= William Imrie =

Liverpudlian shipowner

William Imrie (1836 - 7 August 1906) was a Liverpool shipowner who owned the White Star Line. He was once known as "the Prince of Shipowners".

==Early life==
His father (also William) was partner in the firm of shipbrokers called Imrie & Tomlinson, based in Rumford Street, Liverpool. William Imrie went on to work for this firm which also took into its employment Thomas Ismay who was the son of Joseph Ismay, at this time a shipbuilder and timber merchant.

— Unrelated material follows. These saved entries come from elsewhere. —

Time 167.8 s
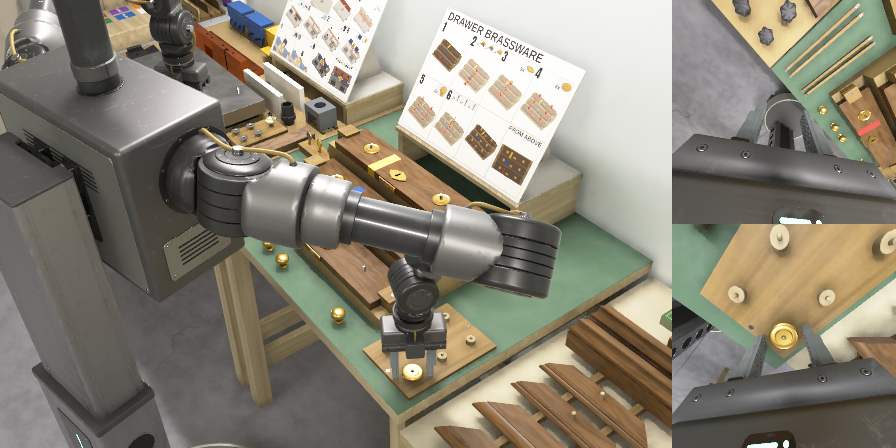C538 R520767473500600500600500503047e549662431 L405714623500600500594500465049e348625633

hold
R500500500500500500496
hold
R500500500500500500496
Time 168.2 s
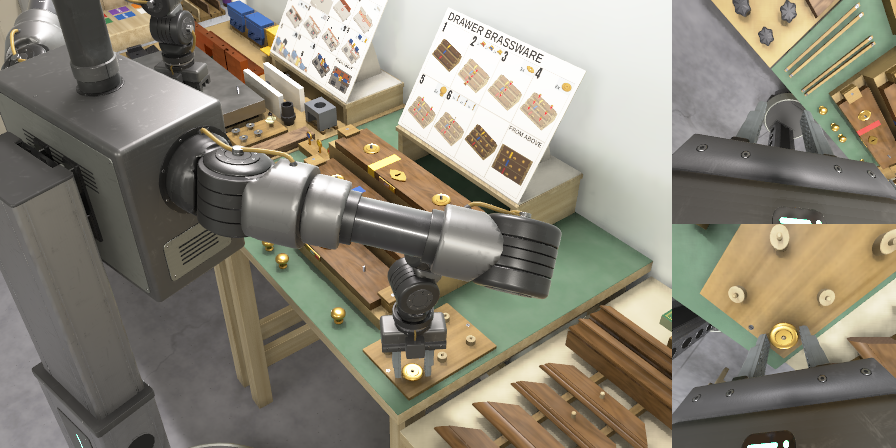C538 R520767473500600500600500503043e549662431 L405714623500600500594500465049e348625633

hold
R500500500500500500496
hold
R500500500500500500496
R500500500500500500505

==White Star Shipping Line (WSSL)==

In 1869 Thomas Ismay was in business by himself running ships to Australia. At a dinner in Broughton Hall, West Derby, Ismay and Imrie decided they would form a partnership. When Imrie's father died in 1870 the Imrie & Tomlinson business was transferred to TH Ismay and Company. This joint venture was to be called Ismay, Imrie and Company and was the parent company of the Oceanic Steam Navigation Company Ltd which was the White Star Line's official name.

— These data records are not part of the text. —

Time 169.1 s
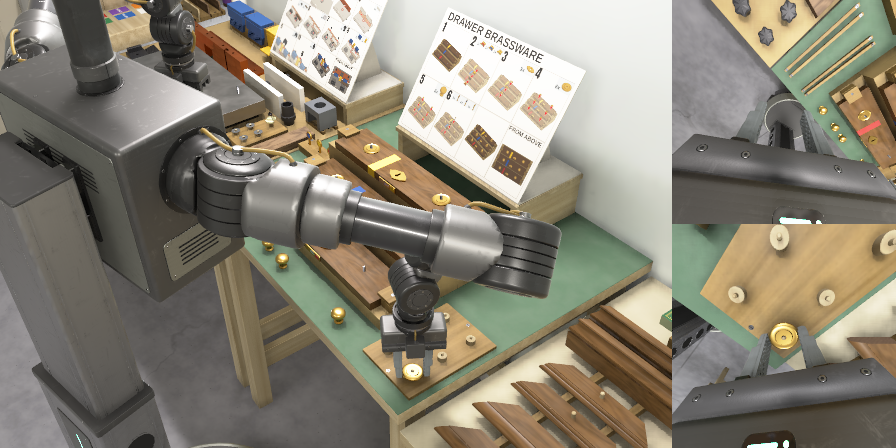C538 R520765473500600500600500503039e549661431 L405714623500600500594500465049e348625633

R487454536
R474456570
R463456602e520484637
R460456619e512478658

On 27 August 1870 the White Star Line was to launch the SS Oceanic the first of four new steamships which were built by the Belfast Shipbuilding company, Harland & Wolff.

==Family==
In 1872 William Imrie and his wife Hannah adopted the daughter of William Pollard. Amy Elizabeth Rosalie Pollard (to become better known as Amy Elizabeth Imrie) was in 1910 to become responsible for funding of the building of St Mary of the Angel's Church in Fox Street, Liverpool. Amy went on to enter the Convent of Poor Clares at Hertford, an order of nuns dedicated to the memory of St Francis. Amy also gave the family home in Mossley Hill to the Poor Clares to become their first convent in Liverpool.

==Properties==
Imrie's family property was originally The Hermitage in Hayman's Green, West Derby Village. In later years as he excelled in business he moved into the even grander Holmstead in Mossley Hill, a house which contained many fine examples of art including paintings by Strudwick from whom Imrie was a patron.

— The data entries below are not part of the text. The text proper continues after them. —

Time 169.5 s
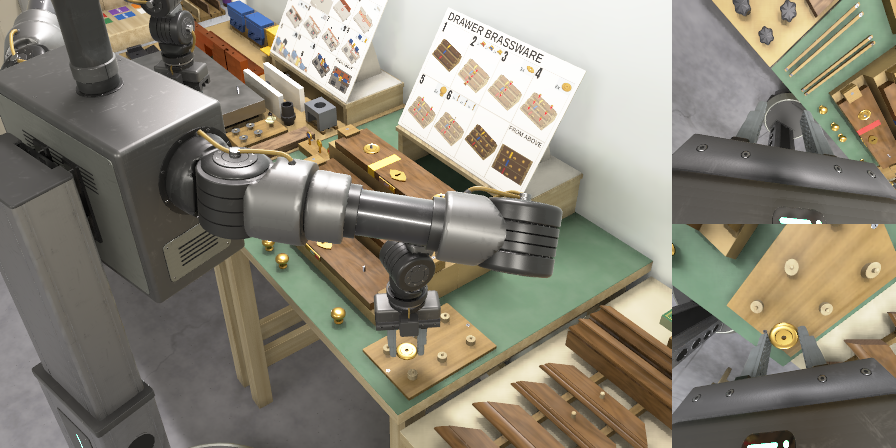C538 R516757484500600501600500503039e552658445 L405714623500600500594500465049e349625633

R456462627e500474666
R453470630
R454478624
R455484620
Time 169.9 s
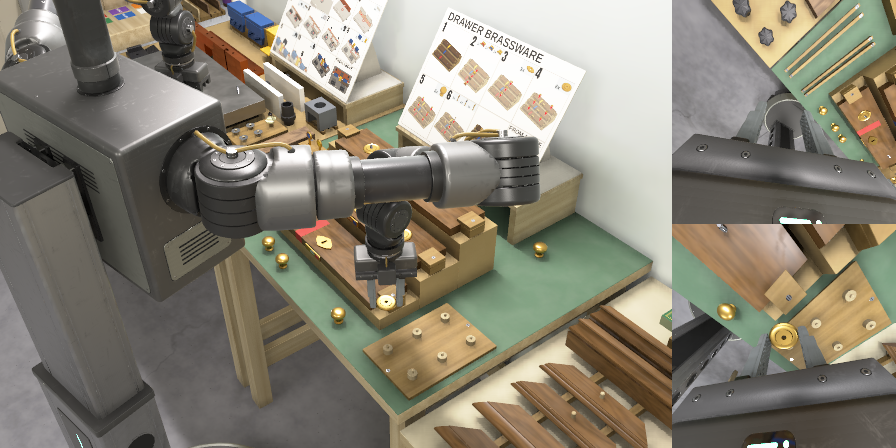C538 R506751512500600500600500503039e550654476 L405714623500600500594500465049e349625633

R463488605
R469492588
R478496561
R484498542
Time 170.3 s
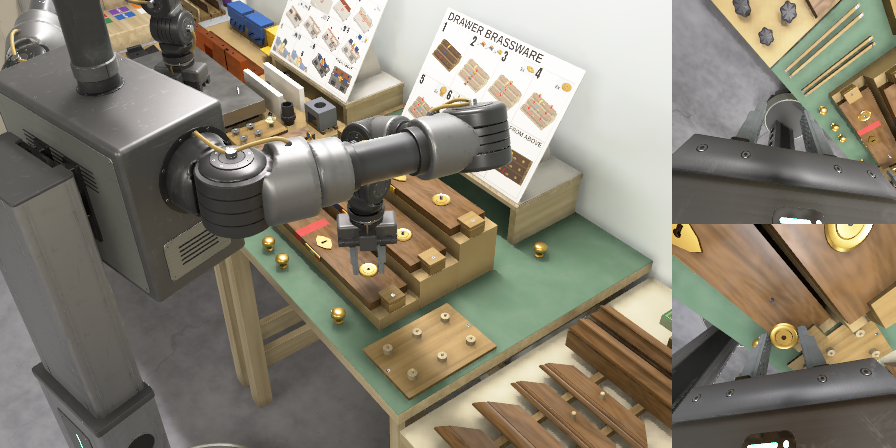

==Religion and philanthropy==
Imrie was a deeply religious person. He financially backed St Margaret's Church on Princes Road and numerous charities around the city which he supported anonymously. He gave financial support to the Seaman's Orphanage in Newsham Park.

==Death==
Imrie died in 1906. A service was held at St Margaret's Church and his body was laid with that of his wife in the family plot in the graveyard of St Nicholas Church in Halewood.